Ao desviarem o caminho para beber água num riacho, a lavadeira que lavava a roupa estranhou o arranjo e perguntou:
– Que animal bonito! De quem é esse burro?
– É meu, disse o povo.
– Olha, não que eu queira me meter na vida de vocês, mas, se é seu, por que é ele (o governo) quem está montado neste burro?
O governo ficou irritado: não haveria de ser uma simples lavadeira a ter autoridade para questionar o arranjo que funcionava tão bem. Porém, diante da dúvida do povo, mudaram as posições. Agora, as malas foram para o lombo do burro e o burro foi para as costas do povo. O governo trilhou ao lado de ambos, até um pouco distante para não dar muito na vista (era, afinal, um governo com pruridos).
Ao desviarem o caminho para sentar à sombra da árvore para um lanche, o pastor que pastoreava ovelhas estranhou o arranjo e perguntou:
– Que animal bonito! De quem é esse burro?
– É meu, arfou o povo, momentaneamente aliviado do peso daquela burrice toda.
– Olha, não que eu queira me meter na vida de vocês, mas por que tanta carga está pesando nas costas do povo?

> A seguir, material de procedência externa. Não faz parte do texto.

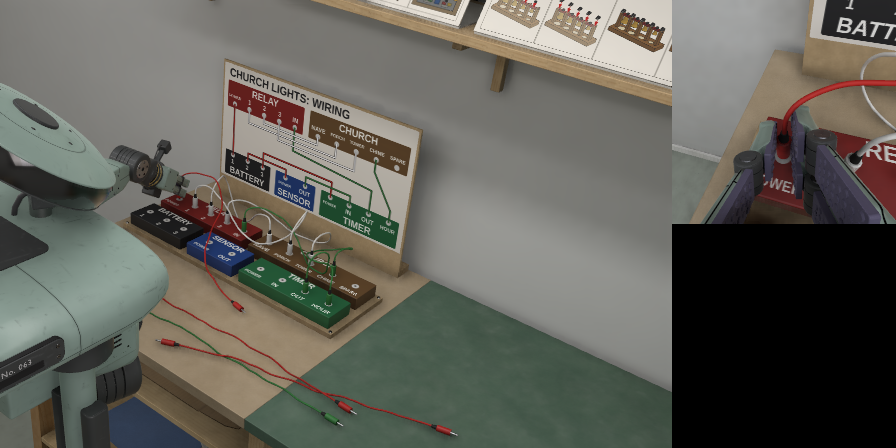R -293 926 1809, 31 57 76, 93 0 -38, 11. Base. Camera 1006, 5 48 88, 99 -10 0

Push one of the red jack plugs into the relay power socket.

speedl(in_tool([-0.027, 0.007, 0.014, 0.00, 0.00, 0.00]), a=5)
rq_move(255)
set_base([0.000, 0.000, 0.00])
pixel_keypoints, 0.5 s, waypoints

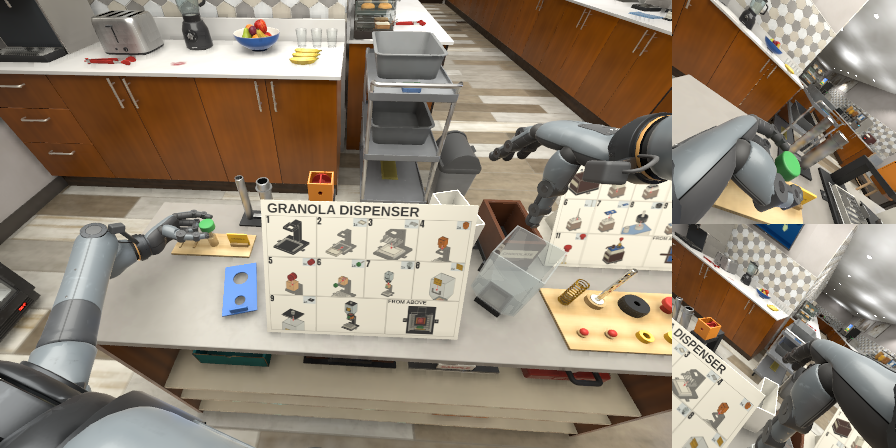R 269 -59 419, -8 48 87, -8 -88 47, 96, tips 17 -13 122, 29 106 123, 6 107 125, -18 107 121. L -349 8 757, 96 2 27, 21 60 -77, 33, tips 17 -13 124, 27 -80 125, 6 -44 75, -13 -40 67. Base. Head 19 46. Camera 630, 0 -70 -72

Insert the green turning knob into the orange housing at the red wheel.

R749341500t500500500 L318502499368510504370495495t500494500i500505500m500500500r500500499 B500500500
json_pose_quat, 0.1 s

O governo ficou irritado outra vez: não haveria de ser um simples pastor a ter autoridade para questionar o arranjo que funcionava tão bem. Porém, diante da dúvida do povo, mudaram as posições. Agora, o burro, o governo e o povo andaram lado a lado, a mala do governo sobre o lombo do burro, o povo levando sua bagagem.
Ao chegarem no destino, o dono da venda que vendia víveres estranhou a maneira de viajarem e perguntou:
– Que animal bonito! De quem é esse burro?
– É meu, né?, duvidou o povo, consultando o governo com os olhos.
– Olha, não que eu queira me meter na vida de vocês, mas por que não usam essa força toda para aliviar o fardo do povo?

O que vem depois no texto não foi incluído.